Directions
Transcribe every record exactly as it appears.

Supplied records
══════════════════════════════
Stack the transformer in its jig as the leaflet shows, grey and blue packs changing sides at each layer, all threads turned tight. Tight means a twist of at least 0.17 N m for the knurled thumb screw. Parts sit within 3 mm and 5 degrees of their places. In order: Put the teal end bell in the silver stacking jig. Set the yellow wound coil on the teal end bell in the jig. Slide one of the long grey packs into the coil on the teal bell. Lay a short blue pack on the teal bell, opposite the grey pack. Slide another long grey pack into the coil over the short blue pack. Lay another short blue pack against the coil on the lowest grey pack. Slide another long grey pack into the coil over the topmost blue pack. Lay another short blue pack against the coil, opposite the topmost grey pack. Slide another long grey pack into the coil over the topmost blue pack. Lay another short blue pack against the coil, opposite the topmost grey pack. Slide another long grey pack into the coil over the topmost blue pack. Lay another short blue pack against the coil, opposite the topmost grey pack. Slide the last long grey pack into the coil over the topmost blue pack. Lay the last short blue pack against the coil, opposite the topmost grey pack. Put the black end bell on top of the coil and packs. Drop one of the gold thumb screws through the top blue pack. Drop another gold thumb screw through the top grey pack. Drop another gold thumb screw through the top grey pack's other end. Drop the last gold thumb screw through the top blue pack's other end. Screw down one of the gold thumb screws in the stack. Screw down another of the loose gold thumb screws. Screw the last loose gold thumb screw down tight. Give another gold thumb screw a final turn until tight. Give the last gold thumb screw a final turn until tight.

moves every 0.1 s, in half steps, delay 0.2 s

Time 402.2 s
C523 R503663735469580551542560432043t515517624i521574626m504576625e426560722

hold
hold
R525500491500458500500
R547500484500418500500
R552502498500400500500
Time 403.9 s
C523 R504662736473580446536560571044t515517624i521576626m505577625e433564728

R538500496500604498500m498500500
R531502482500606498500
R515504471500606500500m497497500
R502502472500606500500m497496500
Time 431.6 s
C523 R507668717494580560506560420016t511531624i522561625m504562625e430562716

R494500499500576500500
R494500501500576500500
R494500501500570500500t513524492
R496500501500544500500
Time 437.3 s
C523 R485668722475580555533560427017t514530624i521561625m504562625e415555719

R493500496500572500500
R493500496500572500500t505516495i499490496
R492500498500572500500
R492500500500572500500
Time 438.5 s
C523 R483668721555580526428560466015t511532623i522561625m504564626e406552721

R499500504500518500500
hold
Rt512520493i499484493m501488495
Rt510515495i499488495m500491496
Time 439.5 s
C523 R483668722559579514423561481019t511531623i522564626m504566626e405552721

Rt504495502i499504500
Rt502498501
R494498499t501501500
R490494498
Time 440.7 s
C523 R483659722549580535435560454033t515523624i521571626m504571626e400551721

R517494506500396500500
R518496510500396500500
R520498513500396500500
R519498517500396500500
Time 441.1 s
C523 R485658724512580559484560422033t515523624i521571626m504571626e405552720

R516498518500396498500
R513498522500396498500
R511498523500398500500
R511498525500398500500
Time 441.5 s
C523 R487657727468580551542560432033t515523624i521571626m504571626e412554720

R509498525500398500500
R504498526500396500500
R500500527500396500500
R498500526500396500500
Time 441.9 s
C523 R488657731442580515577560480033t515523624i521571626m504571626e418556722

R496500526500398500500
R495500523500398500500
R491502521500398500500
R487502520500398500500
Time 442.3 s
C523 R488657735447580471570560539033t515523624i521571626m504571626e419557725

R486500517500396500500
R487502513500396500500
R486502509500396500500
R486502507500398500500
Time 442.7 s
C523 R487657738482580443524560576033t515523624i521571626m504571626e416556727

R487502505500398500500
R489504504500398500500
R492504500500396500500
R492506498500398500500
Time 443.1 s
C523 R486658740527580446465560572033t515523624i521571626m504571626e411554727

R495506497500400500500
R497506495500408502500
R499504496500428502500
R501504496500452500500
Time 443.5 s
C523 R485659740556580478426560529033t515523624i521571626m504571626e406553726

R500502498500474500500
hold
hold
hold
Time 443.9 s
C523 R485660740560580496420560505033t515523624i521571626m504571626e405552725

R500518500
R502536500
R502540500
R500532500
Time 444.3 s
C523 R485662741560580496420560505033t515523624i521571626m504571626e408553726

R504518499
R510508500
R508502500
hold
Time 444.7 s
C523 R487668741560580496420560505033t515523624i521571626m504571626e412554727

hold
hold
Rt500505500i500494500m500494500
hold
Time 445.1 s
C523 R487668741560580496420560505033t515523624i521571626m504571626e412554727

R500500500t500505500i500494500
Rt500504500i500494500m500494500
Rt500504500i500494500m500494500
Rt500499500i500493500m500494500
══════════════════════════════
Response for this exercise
Stack the transformer in its jig as the leaflet shows, grey and blue packs changing sides at each layer, all threads turned tight. Tight means a twist of at least 0.17 N m for the knurled thumb screw. Parts sit within 3 mm and 5 degrees of their places. In order: Put the teal end bell in the silver stacking jig. Set the yellow wound coil on the teal end bell in the jig. Slide one of the long grey packs into the coil on the teal bell. Lay a short blue pack on the teal bell, opposite the grey pack. Slide another long grey pack into the coil over the short blue pack. Lay another short blue pack against the coil on the lowest grey pack. Slide another long grey pack into the coil over the topmost blue pack. Lay another short blue pack against the coil, opposite the topmost grey pack. Slide another long grey pack into the coil over the topmost blue pack. Lay another short blue pack against the coil, opposite the topmost grey pack. Slide another long grey pack into the coil over the topmost blue pack. Lay another short blue pack against the coil, opposite the topmost grey pack. Slide the last long grey pack into the coil over the topmost blue pack. Lay the last short blue pack against the coil, opposite the topmost grey pack. Put the black end bell on top of the coil and packs. Drop one of the gold thumb screws through the top blue pack. Drop another gold thumb screw through the top grey pack. Drop another gold thumb screw through the top grey pack's other end. Drop the last gold thumb screw through the top blue pack's other end. Screw down one of the gold thumb screws in the stack. Screw down another of the loose gold thumb screws. Screw the last loose gold thumb screw down tight. Give another gold thumb screw a final turn until tight. Give the last gold thumb screw a final turn until tight.

moves every 0.1 s, in half steps, delay 0.2 s

Time 402.2 s
C523 R503663735469580551542560432043t515517624i521574626m504576625e426560722

hold
hold
R525500491500458500500
R547500484500418500500
R552502498500400500500
Time 403.9 s
C523 R504662736473580446536560571044t515517624i521576626m505577625e433564728

R538500496500604498500m498500500
R531502482500606498500
R515504471500606500500m497497500
R502502472500606500500m497496500
Time 431.6 s
C523 R507668717494580560506560420016t511531624i522561625m504562625e430562716

R494500499500576500500
R494500501500576500500
R494500501500570500500t513524492
R496500501500544500500
Time 437.3 s
C523 R485668722475580555533560427017t514530624i521561625m504562625e415555719

R493500496500572500500
R493500496500572500500t505516495i499490496
R492500498500572500500
R492500500500572500500
Time 438.5 s
C523 R483668721555580526428560466015t511532623i522561625m504564626e406552721

R499500504500518500500
hold
Rt512520493i499484493m501488495
Rt510515495i499488495m500491496
Time 439.5 s
C523 R483668722559579514423561481019t511531623i522564626m504566626e405552721

Rt504495502i499504500
Rt502498501
R494498499t501501500
R490494498
Time 440.7 s
C523 R483659722549580535435560454033t515523624i521571626m504571626e400551721

R517494506500396500500
R518496510500396500500
R520498513500396500500
R519498517500396500500
Time 441.1 s
C523 R485658724512580559484560422033t515523624i521571626m504571626e405552720

R516498518500396498500
R513498522500396498500
R511498523500398500500
R511498525500398500500
Time 441.5 s
C523 R487657727468580551542560432033t515523624i521571626m504571626e412554720

R509498525500398500500
R504498526500396500500
R500500527500396500500
R498500526500396500500
Time 441.9 s
C523 R488657731442580515577560480033t515523624i521571626m504571626e418556722

R496500526500398500500
R495500523500398500500
R491502521500398500500
R487502520500398500500
Time 442.3 s
C523 R488657735447580471570560539033t515523624i521571626m504571626e419557725

R486500517500396500500
R487502513500396500500
R486502509500396500500
R486502507500398500500
Time 442.7 s
C523 R487657738482580443524560576033t515523624i521571626m504571626e416556727

R487502505500398500500
R489504504500398500500
R492504500500396500500
R492506498500398500500
Time 443.1 s
C523 R486658740527580446465560572033t515523624i521571626m504571626e411554727

R495506497500400500500
R497506495500408502500
R499504496500428502500
R501504496500452500500
Time 443.5 s
C523 R485659740556580478426560529033t515523624i521571626m504571626e406553726

R500502498500474500500
hold
hold
hold
Time 443.9 s
C523 R485660740560580496420560505033t515523624i521571626m504571626e405552725

R500518500
R502536500
R502540500
R500532500
Time 444.3 s
C523 R485662741560580496420560505033t515523624i521571626m504571626e408553726

R504518499
R510508500
R508502500
hold
Time 444.7 s
C523 R487668741560580496420560505033t515523624i521571626m504571626e412554727

hold
hold
Rt500505500i500494500m500494500
hold
Time 445.1 s
C523 R487668741560580496420560505033t515523624i521571626m504571626e412554727

R500500500t500505500i500494500
Rt500504500i500494500m500494500
Rt500504500i500494500m500494500
Rt500499500i500493500m500494500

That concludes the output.